Getting started with Hugo was straightforward since they provide excellent documentation. Rather than use the outdated Hugo package for my Ubuntu distribution, I installed Hugo from source. For that, I first installed golang for Ubuntu, set up my environment variables, and then installed hugo:

sudo add-apt-repository ppa:ubuntu-lxc/lxd-stable
sudo apt-get update
sudo apt-get install golang
export GOPATH=$HOME/go
echo "\$PATH=\$PATH:$GOPATH/bin" >> ~/.zshrc
source ~/.zshrc
go get -v github.com/spf13/hugo

Ultimately, the most time consuming steps involved configuring GitLab to automatically deploy the website the way I wanted. Because I am using a Git submodule theme hosted on a non-GitLab server, the first problem was that I needed to define extra variables in the .gitlab-ci.yml to tell GitLab to recursively clone the project repository and to not verify the SSL certificate from any submodule’s Git web server:

image: publysher/hugo

variables:
  GIT_SSL_NO_VERIFY: "1"
  GIT_SUBMODULE_STRATEGY: recursive

pages:
  script:
  - hugo
  artifacts:
    paths:
    - public
  only:
  - master

Once my changes were pushed to the GitLab repository, GitLab triggered its continuous integration system to build and deploy the website using this configuration. I was able to monitor the whole process in the Pipeline view, which is a wonderful feature any user gets for free on GitLab. Once the site was deloyed and working at the provided GitLab Pages domain for the project, majorgreys.gitlab.io/tahirbutt.com, I configured my domain name provider to point to the GitLab DNS servers and setup a new custom domain with GitLab.

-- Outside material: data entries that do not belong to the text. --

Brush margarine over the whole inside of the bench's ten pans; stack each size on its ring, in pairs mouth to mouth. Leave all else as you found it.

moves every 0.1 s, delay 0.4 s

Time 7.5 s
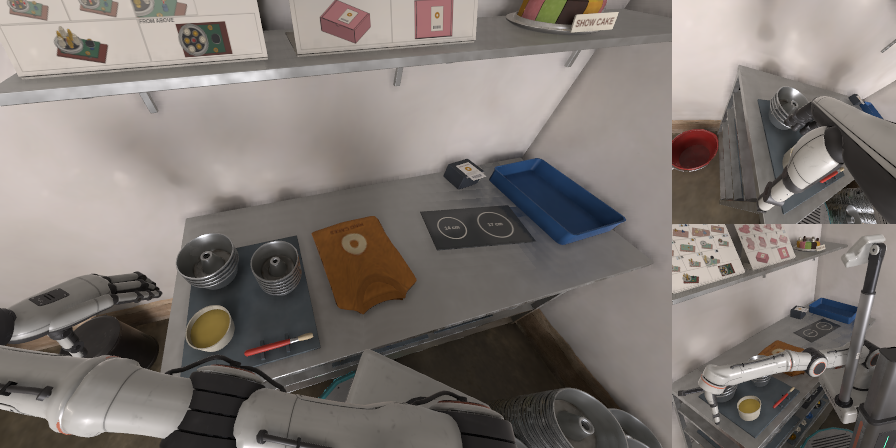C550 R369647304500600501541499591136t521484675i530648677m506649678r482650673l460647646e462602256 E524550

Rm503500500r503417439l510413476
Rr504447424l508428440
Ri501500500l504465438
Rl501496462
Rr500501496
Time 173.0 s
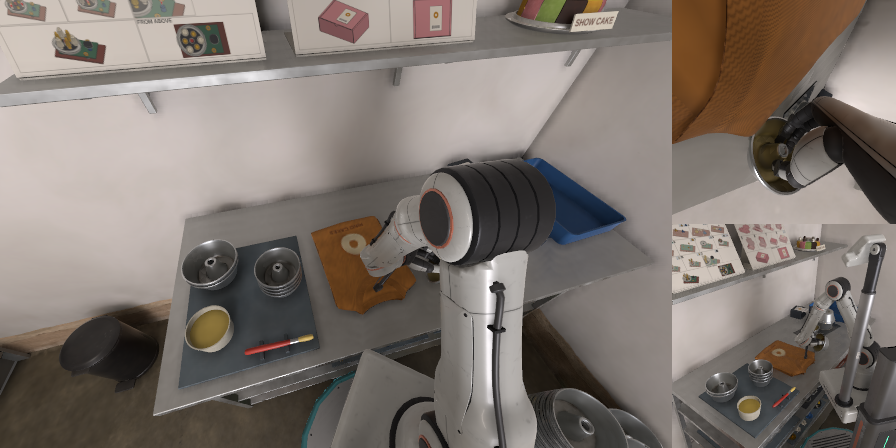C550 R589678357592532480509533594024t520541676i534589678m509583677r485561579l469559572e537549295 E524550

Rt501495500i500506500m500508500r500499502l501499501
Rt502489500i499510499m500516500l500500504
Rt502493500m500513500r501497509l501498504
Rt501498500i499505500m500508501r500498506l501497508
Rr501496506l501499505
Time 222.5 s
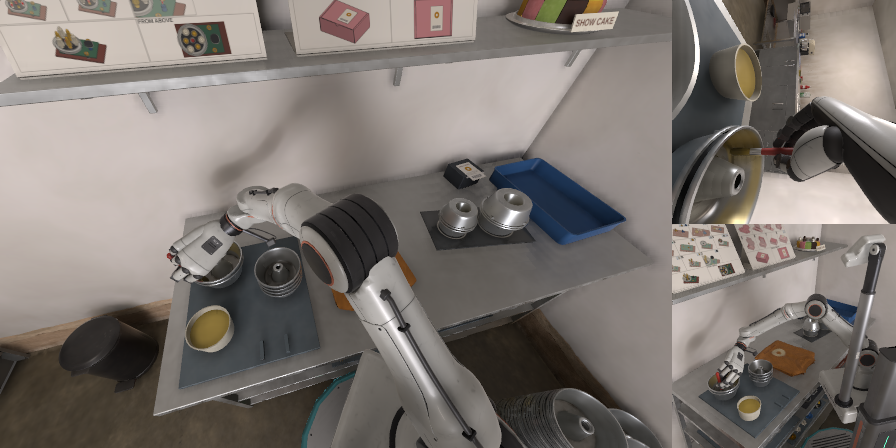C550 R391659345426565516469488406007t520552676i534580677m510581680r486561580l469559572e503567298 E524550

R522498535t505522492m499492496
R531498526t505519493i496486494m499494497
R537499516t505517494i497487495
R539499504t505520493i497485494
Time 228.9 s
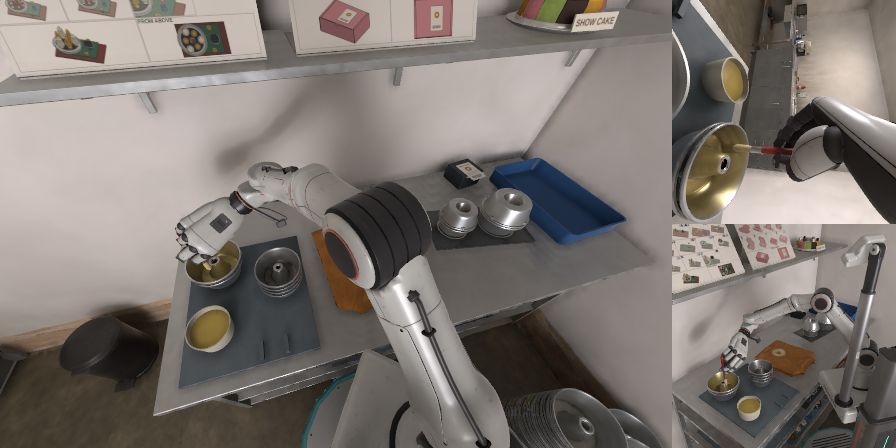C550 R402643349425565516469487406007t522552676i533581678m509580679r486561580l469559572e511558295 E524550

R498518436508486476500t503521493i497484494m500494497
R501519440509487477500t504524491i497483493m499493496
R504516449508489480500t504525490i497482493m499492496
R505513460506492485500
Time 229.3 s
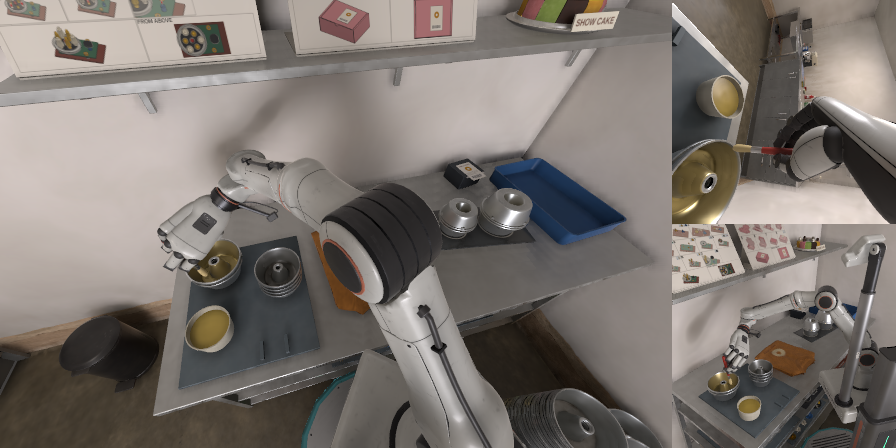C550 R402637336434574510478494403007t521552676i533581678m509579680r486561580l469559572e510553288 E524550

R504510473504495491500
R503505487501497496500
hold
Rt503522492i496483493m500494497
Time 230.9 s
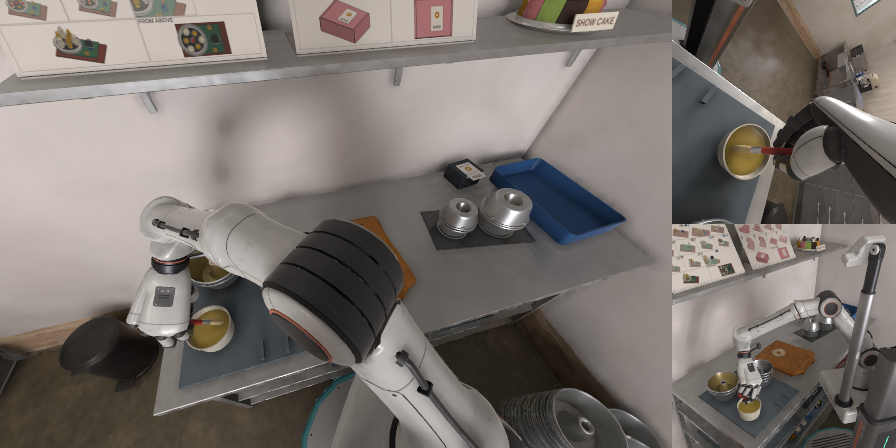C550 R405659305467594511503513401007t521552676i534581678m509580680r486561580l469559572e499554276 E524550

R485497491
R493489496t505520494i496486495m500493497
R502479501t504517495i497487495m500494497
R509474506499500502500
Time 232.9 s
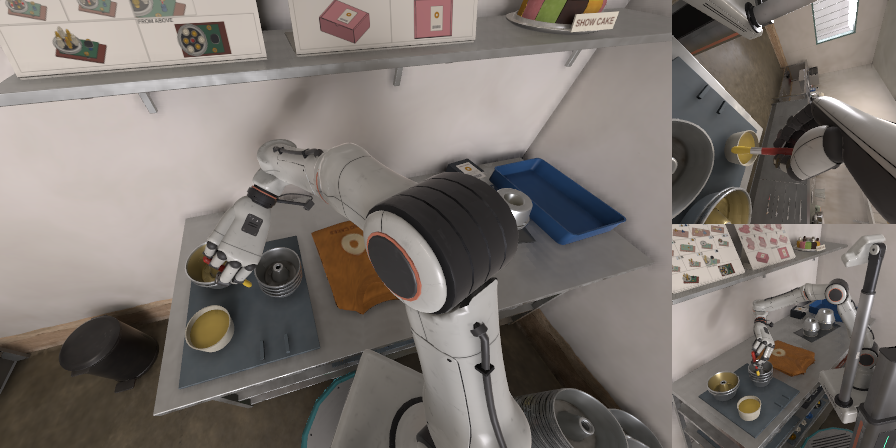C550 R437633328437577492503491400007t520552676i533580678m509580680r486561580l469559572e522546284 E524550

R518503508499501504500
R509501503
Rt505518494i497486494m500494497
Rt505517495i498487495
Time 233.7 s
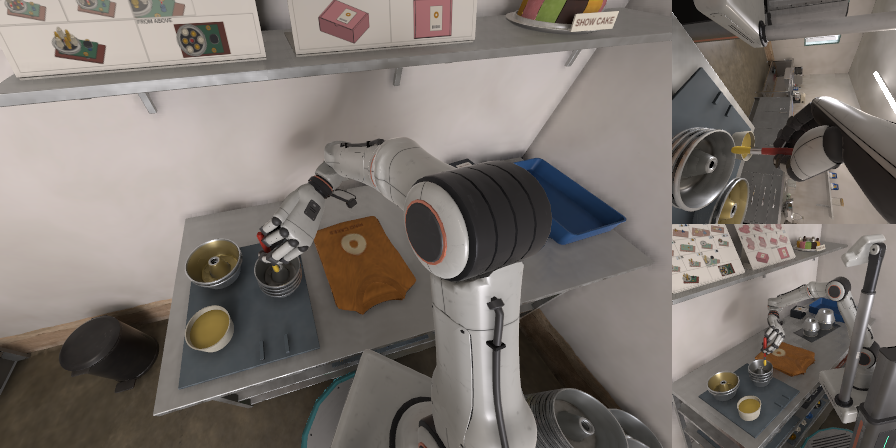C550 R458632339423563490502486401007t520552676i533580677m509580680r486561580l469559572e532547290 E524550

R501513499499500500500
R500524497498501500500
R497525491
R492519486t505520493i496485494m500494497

Voilà, http://tahirbutt.com/ was live!

But I was not done. I realized that I would have to do some extra legwork to get the new domain to support the secure HTTPS protocol. But why use a secure protocol for a personal website? My main reason was that it ensures that visitors to my website can trust that they are seeing what is actually the contents of my website rather than someone impersonating me.

However, I have been for many years living in blissful ignorance of how SSL certificates are acquired. Most of the time, personal websites come prepackaged with a new certificate for the user. For a building a website from scratch, I had go through a manual process which was not as easy as I would have liked.

Fortunately, after a few missteps, I found that GitLab provides a tutorial on securing your pages domain with TLS/SSL certificate using the free service provided by Let’s Encrypt.

After installing the letsencrypt package in Ubuntu, I ran the program with arguments to create a certificate for a website through a manual process:

letsencrypt certonly -a manual \
    -d tahirbutt.com -d www.tahirbutt.com \
    --config-dir ~/letsencrypt/config \
    --work-dir ~/letsencrypt/work \
    --logs-dir ~/letsencrypt/logs

The biggest headaches started when I fumbled a few times the manual checks the program requires to make sure that I actually administer the website I am attempting to certify. The manual process provides two consecutive challenge messages that specify the URLs the certification program expects exist with an expected output:

Make sure your web server displays the following content at
http://YOURDOMAIN.org/.well-known/acme-challenge/5TBu788fW0tQ5EOwZMdu1Gv3e9C33gxjV58hVtWTbDM
before continuing:

5TBu788fW0tQ5EOwZMdu1Gv3e9C33gxjV58hVtWTbDM.ewlbSYgvIxVOqiP1lD2zeDKWBGEZMRfO_4kJyLRP_4U

#
# output omitted
#

Press ENTER to continue

To create these URL endpoint on my Hugo site, I had to create two pages in the static folder (which are copied to the deploy folder during the Hugo build process) with the appropriate names and content, deploying the site between the two manual challenge steps:

mkdir -p static/.well-known/acme-challenge/
echo {Challenge message #1} > static/.well-known/acme-challenge/{endpoint #1}
git add static/
git commit -m "First LetsEncrypt challenge"
git push
echo {Challenge message #2} > static/.well-known/acme-challenge/{endpoint #2}
git add static/
git commit -m "Second LetsEncrypt challenge"
git push

Once these new pages were deployed on GitLab, I completed the letsencrypt manual process. Finally, I removed the custom domains from my GitLab Pages repository and recreated them with the contents of ~/letsencrypt/config/live/tahirbutt.com/fullchain.pem and ~/letsencrypt/config/live/tahirbutt.com/privkey.pem.